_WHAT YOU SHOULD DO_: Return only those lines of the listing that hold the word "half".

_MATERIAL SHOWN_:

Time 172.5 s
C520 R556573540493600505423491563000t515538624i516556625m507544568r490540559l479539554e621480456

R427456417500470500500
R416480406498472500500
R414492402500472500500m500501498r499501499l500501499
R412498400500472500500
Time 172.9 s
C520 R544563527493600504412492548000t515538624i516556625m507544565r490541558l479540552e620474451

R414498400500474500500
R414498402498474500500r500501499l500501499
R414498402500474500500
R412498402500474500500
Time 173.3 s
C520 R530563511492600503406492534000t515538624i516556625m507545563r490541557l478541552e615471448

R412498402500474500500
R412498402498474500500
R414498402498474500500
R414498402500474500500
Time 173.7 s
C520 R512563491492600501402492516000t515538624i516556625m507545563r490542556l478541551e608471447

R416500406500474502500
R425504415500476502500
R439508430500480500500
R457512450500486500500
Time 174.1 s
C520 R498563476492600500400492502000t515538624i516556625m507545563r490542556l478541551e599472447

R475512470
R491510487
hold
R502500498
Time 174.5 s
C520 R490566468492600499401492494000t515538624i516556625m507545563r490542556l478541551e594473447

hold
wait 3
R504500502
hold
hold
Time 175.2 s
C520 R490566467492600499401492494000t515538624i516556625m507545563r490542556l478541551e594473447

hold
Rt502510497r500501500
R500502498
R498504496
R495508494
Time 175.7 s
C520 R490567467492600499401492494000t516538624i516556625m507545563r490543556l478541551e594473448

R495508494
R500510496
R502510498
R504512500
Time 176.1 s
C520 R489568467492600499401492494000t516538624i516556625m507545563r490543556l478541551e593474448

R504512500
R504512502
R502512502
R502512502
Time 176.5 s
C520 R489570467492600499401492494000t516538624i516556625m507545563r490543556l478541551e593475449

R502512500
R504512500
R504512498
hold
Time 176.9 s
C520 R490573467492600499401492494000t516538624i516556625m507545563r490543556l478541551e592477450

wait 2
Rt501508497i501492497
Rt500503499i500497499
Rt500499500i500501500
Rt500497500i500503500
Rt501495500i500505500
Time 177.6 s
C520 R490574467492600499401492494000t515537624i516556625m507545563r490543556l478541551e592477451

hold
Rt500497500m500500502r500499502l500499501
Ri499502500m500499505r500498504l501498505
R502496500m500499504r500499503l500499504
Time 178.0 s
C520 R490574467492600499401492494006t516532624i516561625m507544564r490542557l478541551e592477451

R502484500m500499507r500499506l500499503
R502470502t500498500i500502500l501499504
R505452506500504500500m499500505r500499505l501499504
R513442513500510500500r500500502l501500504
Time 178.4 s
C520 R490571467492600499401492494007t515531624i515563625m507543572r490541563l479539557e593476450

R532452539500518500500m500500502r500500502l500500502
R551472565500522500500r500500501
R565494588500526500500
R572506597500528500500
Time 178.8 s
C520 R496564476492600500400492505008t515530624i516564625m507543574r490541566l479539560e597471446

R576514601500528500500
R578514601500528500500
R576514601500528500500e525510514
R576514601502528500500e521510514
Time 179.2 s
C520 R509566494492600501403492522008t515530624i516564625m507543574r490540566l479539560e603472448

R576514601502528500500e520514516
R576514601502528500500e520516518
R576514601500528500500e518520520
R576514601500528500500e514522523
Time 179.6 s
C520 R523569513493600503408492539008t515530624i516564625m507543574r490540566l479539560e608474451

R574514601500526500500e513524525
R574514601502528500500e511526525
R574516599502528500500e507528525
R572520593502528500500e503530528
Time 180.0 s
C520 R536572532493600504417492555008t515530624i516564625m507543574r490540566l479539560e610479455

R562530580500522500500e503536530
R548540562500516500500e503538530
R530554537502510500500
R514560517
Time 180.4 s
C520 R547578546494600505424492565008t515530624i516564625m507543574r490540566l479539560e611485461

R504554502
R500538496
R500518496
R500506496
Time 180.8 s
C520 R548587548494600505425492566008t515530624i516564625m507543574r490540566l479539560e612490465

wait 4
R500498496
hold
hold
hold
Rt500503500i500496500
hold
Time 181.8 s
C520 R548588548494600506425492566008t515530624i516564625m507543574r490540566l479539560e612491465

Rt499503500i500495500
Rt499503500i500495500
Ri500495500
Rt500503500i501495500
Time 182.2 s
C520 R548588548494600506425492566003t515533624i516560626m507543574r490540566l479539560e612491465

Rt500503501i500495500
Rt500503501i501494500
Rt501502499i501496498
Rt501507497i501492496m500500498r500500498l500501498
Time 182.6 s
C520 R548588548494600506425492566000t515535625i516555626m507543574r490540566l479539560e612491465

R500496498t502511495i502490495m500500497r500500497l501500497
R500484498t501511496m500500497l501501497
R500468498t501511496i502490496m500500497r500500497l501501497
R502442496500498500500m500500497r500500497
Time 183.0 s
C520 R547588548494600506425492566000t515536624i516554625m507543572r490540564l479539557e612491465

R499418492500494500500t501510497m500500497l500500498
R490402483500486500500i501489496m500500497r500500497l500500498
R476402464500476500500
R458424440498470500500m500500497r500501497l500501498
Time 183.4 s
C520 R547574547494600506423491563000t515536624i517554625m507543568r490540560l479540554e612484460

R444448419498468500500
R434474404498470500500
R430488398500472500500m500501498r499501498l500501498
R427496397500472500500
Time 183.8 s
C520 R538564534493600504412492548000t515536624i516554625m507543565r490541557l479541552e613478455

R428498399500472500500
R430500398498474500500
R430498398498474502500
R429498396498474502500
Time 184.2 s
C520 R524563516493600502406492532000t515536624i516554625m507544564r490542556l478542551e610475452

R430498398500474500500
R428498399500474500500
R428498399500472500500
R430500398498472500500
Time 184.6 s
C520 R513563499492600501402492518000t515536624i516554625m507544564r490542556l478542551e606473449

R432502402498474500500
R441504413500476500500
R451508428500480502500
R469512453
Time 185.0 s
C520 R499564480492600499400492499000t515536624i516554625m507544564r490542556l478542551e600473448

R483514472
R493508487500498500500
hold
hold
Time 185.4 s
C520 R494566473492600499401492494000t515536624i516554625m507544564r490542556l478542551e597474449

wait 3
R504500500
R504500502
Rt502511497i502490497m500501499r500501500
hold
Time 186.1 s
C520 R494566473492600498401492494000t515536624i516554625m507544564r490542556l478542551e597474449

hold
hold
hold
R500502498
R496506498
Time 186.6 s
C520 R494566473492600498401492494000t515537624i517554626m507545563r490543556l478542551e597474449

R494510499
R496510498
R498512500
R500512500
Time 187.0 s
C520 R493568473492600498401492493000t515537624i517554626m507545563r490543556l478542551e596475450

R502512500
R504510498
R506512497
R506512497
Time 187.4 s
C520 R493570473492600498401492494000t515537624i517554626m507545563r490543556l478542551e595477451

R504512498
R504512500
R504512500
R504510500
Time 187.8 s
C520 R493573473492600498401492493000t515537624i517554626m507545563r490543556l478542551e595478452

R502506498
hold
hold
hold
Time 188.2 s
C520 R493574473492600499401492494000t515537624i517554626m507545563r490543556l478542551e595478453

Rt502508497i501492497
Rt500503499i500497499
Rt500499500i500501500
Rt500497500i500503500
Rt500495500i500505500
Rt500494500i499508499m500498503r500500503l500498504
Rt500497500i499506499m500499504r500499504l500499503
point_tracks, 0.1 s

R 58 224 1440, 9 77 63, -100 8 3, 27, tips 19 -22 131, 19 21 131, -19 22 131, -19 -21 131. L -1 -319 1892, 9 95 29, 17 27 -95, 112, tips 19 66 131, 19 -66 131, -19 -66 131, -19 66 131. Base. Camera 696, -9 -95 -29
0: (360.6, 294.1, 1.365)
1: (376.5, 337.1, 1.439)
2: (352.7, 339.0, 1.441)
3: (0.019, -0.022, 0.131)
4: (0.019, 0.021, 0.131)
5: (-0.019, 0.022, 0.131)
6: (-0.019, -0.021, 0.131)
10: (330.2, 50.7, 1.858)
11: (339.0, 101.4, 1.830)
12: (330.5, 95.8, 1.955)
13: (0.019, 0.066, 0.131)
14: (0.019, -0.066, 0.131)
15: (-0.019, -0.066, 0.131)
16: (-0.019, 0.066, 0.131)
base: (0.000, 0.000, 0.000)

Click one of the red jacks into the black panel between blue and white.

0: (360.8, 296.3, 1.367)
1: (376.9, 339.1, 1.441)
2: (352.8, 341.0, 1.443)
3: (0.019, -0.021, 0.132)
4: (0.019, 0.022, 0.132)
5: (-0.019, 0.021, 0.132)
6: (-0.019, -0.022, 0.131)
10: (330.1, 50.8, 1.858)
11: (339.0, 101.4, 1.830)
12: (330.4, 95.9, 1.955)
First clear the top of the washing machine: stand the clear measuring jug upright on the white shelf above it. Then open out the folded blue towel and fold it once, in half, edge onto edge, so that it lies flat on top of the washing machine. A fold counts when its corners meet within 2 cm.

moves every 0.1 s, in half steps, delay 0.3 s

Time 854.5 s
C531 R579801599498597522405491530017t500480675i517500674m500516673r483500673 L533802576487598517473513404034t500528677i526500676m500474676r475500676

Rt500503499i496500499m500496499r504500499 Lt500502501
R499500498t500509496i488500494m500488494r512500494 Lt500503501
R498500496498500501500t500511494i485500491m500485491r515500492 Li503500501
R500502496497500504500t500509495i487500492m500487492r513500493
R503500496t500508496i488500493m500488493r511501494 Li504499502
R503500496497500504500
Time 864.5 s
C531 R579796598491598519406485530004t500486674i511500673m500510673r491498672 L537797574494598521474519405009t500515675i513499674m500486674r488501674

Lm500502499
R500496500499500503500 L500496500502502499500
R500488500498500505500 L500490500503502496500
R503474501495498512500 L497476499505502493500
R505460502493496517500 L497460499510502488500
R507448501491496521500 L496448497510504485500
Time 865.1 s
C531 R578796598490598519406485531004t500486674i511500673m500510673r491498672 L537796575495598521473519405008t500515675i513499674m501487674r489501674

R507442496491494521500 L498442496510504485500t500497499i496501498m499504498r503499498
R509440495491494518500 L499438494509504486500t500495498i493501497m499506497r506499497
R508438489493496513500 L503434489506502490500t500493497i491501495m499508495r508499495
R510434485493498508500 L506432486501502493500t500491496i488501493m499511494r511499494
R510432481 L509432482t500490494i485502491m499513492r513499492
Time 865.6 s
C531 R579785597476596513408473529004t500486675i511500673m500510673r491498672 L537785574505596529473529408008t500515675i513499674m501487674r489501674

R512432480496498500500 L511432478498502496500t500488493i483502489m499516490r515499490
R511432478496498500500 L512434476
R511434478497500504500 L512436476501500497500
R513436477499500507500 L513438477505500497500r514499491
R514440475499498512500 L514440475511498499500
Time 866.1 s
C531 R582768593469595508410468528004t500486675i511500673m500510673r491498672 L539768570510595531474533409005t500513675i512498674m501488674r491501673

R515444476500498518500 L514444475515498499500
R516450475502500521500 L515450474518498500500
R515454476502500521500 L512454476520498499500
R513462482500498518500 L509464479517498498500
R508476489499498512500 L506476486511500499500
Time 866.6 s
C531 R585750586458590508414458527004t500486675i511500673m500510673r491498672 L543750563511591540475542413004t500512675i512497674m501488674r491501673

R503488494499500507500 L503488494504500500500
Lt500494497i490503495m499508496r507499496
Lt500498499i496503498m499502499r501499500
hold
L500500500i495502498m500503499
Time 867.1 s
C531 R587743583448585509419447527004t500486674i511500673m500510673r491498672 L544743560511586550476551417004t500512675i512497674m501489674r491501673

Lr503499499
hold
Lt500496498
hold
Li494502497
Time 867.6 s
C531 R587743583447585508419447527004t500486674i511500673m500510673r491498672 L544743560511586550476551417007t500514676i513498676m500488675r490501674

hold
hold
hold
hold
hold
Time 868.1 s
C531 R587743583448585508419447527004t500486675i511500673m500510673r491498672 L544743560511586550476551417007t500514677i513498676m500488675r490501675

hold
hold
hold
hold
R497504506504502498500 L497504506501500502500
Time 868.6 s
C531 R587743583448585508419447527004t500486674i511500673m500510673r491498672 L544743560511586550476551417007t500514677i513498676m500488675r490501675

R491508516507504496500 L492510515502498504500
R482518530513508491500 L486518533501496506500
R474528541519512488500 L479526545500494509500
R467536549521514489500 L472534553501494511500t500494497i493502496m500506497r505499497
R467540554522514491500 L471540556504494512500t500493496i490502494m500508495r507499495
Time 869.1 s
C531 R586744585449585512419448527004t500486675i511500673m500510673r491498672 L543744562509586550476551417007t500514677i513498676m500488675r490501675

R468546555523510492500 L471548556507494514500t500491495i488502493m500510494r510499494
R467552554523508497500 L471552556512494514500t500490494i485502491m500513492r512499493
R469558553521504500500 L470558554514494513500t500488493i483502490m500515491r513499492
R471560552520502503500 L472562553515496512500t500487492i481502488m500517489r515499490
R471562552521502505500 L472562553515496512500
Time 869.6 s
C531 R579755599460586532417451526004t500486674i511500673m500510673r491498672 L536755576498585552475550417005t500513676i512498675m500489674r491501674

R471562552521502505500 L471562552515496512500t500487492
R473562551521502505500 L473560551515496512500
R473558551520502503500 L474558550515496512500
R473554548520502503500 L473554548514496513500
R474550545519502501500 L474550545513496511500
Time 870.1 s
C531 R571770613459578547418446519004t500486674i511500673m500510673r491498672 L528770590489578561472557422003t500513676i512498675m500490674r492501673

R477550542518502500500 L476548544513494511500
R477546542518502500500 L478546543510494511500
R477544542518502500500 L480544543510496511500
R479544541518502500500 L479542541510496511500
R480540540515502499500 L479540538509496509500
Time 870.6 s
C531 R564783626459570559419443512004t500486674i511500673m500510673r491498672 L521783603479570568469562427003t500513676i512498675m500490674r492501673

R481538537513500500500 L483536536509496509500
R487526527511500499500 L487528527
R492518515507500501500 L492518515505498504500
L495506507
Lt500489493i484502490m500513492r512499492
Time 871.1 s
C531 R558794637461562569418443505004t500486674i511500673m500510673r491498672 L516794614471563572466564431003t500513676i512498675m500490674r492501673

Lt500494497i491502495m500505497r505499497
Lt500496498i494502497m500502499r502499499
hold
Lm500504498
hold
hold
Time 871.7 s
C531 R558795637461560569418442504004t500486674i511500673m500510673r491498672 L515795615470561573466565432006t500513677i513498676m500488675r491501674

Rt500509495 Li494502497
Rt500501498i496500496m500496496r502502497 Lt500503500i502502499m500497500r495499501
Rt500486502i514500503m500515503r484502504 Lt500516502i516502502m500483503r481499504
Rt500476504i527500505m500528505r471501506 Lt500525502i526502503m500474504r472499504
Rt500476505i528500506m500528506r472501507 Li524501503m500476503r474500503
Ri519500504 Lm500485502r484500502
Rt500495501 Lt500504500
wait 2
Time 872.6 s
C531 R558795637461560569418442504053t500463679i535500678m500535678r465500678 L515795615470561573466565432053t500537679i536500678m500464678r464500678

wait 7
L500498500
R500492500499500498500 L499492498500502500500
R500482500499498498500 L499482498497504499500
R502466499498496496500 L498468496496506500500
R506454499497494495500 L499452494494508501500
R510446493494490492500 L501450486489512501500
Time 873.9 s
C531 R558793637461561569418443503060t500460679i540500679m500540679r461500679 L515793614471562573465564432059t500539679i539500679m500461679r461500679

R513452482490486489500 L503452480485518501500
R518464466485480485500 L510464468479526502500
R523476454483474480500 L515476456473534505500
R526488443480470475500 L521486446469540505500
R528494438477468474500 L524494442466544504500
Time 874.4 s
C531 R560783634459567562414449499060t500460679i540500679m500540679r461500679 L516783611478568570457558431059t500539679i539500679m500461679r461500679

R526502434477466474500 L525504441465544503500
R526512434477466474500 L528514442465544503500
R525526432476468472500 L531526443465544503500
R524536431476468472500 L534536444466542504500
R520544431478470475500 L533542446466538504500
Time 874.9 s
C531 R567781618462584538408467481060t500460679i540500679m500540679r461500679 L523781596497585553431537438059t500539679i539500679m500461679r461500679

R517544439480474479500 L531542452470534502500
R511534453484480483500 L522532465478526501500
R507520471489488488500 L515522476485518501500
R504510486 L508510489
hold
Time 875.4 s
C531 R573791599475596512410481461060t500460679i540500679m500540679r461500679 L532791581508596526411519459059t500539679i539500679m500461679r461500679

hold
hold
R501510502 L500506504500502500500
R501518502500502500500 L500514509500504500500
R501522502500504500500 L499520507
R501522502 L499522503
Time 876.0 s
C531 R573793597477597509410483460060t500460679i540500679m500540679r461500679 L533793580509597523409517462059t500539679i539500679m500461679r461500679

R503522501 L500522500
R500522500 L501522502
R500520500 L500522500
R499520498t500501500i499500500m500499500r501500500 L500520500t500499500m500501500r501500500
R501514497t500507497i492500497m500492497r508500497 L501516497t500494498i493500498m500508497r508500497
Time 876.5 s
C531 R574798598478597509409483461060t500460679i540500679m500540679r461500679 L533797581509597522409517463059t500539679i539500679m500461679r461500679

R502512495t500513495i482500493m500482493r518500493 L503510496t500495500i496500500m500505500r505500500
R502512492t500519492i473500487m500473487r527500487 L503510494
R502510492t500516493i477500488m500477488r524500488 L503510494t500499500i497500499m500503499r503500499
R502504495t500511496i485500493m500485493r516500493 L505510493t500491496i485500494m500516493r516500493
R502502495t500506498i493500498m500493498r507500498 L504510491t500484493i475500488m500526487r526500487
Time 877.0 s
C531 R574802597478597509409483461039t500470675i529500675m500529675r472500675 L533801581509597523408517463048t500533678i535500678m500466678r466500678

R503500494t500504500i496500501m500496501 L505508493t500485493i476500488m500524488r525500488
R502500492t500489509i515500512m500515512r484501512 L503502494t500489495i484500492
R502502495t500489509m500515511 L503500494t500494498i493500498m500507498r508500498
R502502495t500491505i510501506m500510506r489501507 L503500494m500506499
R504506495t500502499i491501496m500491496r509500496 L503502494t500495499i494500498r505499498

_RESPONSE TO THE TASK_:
First clear the top of the washing machine: stand the clear measuring jug upright on the white shelf above it. Then open out the folded blue towel and fold it once, in half, edge onto edge, so that it lies flat on top of the washing machine. A fold counts when its corners meet within 2 cm.
moves every 0.1 s, in half steps, delay 0.3 s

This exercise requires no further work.